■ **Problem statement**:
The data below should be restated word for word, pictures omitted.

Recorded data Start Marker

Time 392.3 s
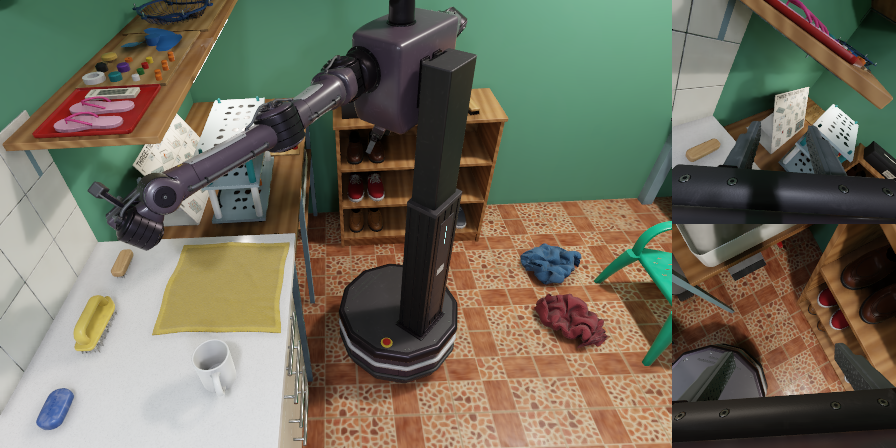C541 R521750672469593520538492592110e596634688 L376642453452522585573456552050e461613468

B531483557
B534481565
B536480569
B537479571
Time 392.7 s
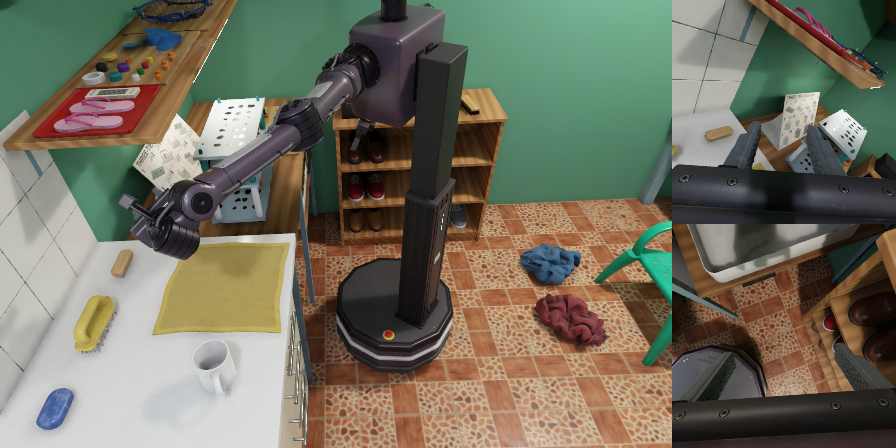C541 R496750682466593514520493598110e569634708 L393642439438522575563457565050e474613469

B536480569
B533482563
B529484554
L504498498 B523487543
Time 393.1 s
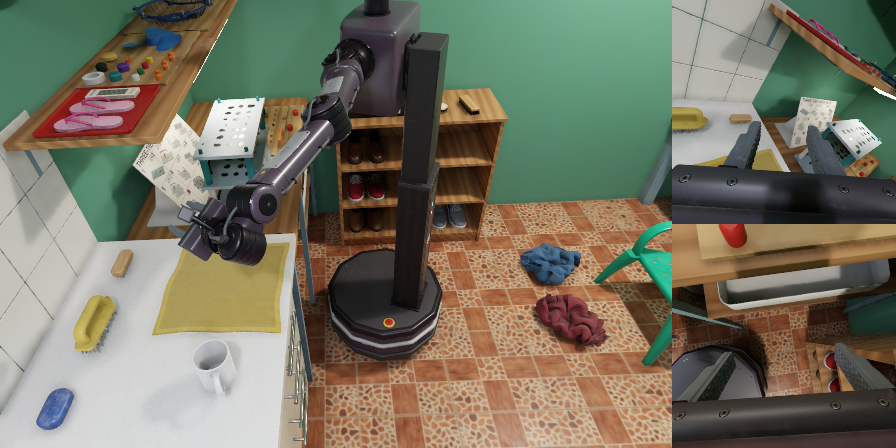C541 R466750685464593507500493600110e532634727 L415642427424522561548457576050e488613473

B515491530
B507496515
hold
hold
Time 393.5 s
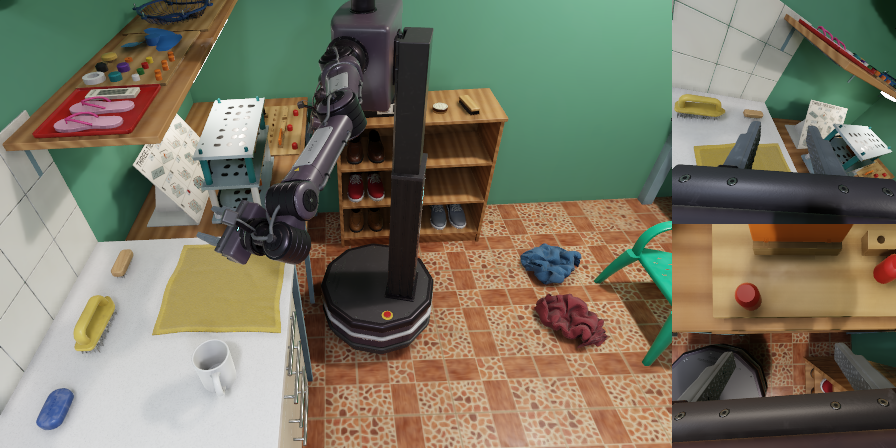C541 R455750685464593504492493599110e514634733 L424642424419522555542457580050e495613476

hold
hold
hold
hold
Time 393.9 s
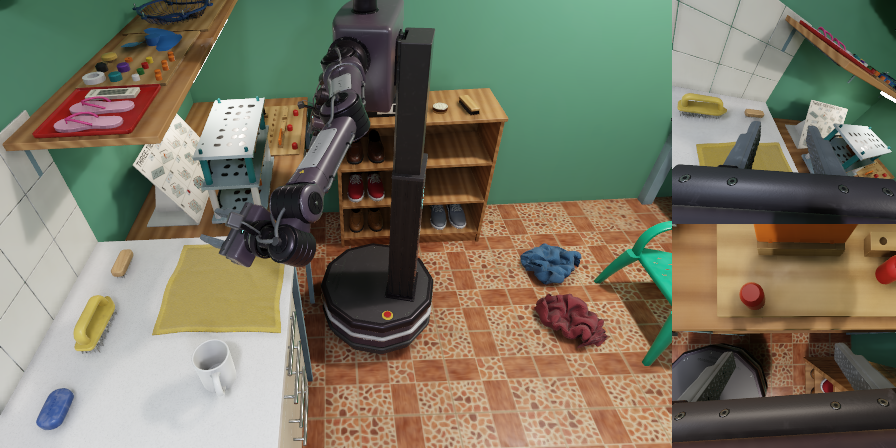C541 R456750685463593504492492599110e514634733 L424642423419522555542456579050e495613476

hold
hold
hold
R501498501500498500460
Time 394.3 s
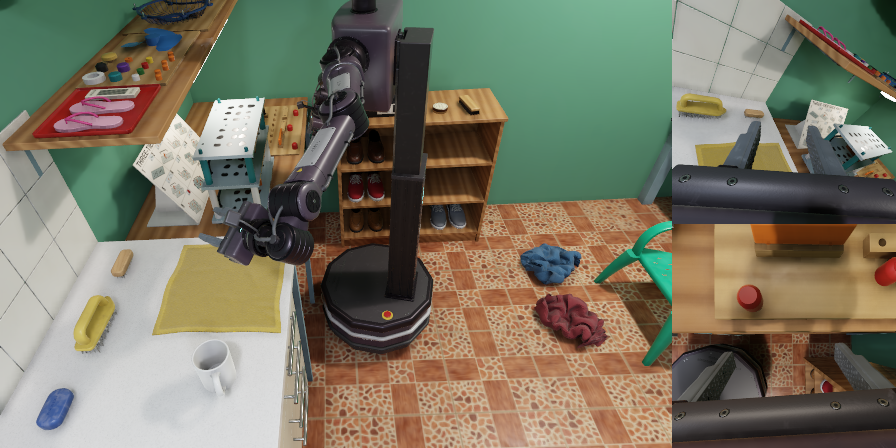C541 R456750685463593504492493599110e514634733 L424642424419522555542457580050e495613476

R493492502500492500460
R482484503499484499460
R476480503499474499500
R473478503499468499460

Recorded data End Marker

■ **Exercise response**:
Time 392.3 s
C541 R521750672469593520538492592110e596634688 L376642453452522585573456552050e461613468

B531483557
B534481565
B536480569
B537479571
Time 392.7 s
C541 R496750682466593514520493598110e569634708 L393642439438522575563457565050e474613469

B536480569
B533482563
B529484554
L504498498 B523487543
Time 393.1 s
C541 R466750685464593507500493600110e532634727 L415642427424522561548457576050e488613473

B515491530
B507496515
hold
hold
Time 393.5 s
C541 R455750685464593504492493599110e514634733 L424642424419522555542457580050e495613476

hold
hold
hold
hold
Time 393.9 s
C541 R456750685463593504492492599110e514634733 L424642423419522555542456579050e495613476

hold
hold
hold
R501498501500498500460
Time 394.3 s
C541 R456750685463593504492493599110e514634733 L424642424419522555542457580050e495613476

R493492502500492500460
R482484503499484499460
R476480503499474499500
R473478503499468499460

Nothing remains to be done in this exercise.